Last week's word that Minnesota was one of nine winners of a federal Race to the Top competition for early childhood funding may have come as a happy surprise even to those who closely follow that topic.
Until the $45 million, four-year grant was awarded, many would have summed up 2011 as a year of frustration at the Legislature, followed by a puzzling, inconclusive fight over whether home-based child care providers should be allowed to form a union.
The union move has been stalled at least temporarily by a district court order. It has met with solid GOP opposition at the Legislature and telling neutrality from some key preschool advocates, who see the union push as a distraction.
The story at year's end is a better one, thanks to the efforts of Gov. Mark Dayton's administration, a business-backed foundation and key members of the state's congressional delegation. (Sen. Al Franken was particularly helpful.)

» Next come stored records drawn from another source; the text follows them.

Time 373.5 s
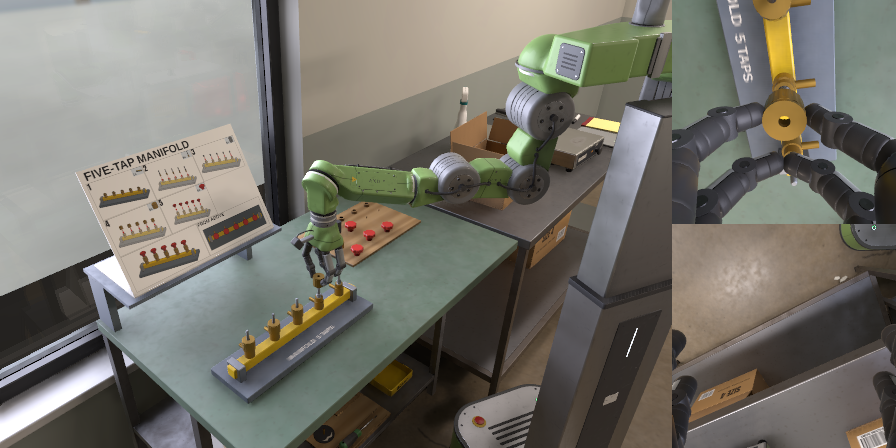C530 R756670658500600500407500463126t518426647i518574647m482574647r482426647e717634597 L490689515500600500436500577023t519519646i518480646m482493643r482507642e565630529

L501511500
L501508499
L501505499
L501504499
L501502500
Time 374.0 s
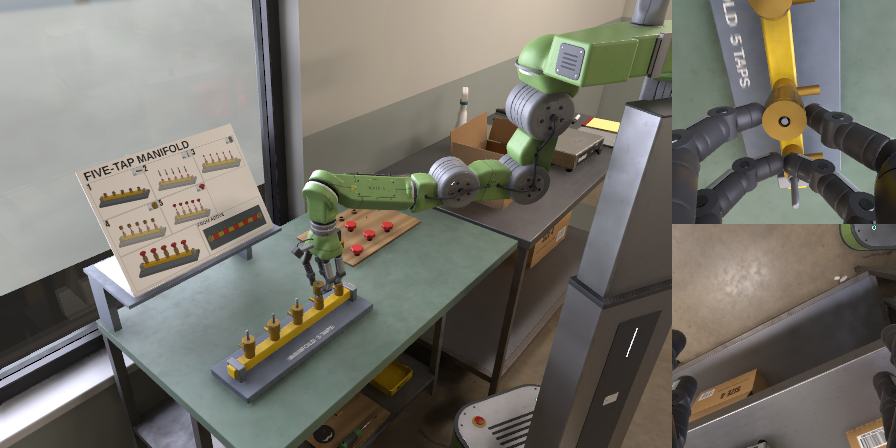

When the Legislature dropped the ball on a crucial component of efforts to improve early ed quality, they picked it up and ran with it.
As a result, chances are good that Parent Aware, a child care quality rating system developed and tested by the soon-to-sunset Minnesota Early Learning Foundation (MELF), will be in use statewide soon.
It's a voluntary system allowing child care providers to choose to be rated for preschool quality, and to receive curricular coaching if they participate.
The four-star Parent Aware ratings can be used by parents shopping for child care and, potentially, by policymakers seeking to direct scarce subsidies to proven programs.